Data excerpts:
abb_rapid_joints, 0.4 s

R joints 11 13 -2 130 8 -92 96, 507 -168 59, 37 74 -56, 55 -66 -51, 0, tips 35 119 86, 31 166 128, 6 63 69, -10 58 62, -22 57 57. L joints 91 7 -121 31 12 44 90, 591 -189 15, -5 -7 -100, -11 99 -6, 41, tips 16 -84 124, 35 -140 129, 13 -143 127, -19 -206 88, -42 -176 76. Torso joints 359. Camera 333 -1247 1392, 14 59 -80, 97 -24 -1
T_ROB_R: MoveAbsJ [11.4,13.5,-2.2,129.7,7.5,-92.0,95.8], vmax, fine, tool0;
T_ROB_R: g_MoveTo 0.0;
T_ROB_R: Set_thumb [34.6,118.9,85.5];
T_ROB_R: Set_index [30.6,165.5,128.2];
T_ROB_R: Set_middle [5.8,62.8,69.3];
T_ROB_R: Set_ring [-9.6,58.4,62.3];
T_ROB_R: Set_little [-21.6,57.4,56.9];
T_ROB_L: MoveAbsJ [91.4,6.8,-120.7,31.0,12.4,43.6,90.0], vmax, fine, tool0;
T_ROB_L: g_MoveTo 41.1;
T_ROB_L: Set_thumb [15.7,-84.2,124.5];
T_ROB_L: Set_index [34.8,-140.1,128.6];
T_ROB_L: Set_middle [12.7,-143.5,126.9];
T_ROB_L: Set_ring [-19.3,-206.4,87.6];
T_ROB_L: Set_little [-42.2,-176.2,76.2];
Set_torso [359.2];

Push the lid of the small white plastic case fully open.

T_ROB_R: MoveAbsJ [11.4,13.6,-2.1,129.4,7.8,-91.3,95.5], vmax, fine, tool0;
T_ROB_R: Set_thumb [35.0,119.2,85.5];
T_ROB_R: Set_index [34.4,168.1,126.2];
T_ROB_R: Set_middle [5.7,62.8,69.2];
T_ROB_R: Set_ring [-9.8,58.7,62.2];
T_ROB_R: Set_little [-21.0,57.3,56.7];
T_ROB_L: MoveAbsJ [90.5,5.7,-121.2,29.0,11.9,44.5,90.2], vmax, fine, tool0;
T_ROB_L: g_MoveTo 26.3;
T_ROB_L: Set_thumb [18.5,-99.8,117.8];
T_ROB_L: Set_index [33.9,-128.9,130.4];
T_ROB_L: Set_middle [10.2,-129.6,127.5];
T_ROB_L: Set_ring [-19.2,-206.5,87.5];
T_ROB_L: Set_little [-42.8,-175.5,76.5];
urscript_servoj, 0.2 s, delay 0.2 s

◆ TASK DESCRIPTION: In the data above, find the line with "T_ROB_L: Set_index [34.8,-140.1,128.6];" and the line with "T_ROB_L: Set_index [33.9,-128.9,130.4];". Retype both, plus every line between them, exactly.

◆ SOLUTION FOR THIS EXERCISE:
T_ROB_L: Set_index [34.8,-140.1,128.6];
T_ROB_L: Set_middle [12.7,-143.5,126.9];
T_ROB_L: Set_ring [-19.3,-206.4,87.6];
T_ROB_L: Set_little [-42.2,-176.2,76.2];
Set_torso [359.2];

Push the lid of the small white plastic case fully open.

T_ROB_R: MoveAbsJ [11.4,13.6,-2.1,129.4,7.8,-91.3,95.5], vmax, fine, tool0;
T_ROB_R: Set_thumb [35.0,119.2,85.5];
T_ROB_R: Set_index [34.4,168.1,126.2];
T_ROB_R: Set_middle [5.7,62.8,69.2];
T_ROB_R: Set_ring [-9.8,58.7,62.2];
T_ROB_R: Set_little [-21.0,57.3,56.7];
T_ROB_L: MoveAbsJ [90.5,5.7,-121.2,29.0,11.9,44.5,90.2], vmax, fine, tool0;
T_ROB_L: g_MoveTo 26.3;
T_ROB_L: Set_thumb [18.5,-99.8,117.8];
T_ROB_L: Set_index [33.9,-128.9,130.4];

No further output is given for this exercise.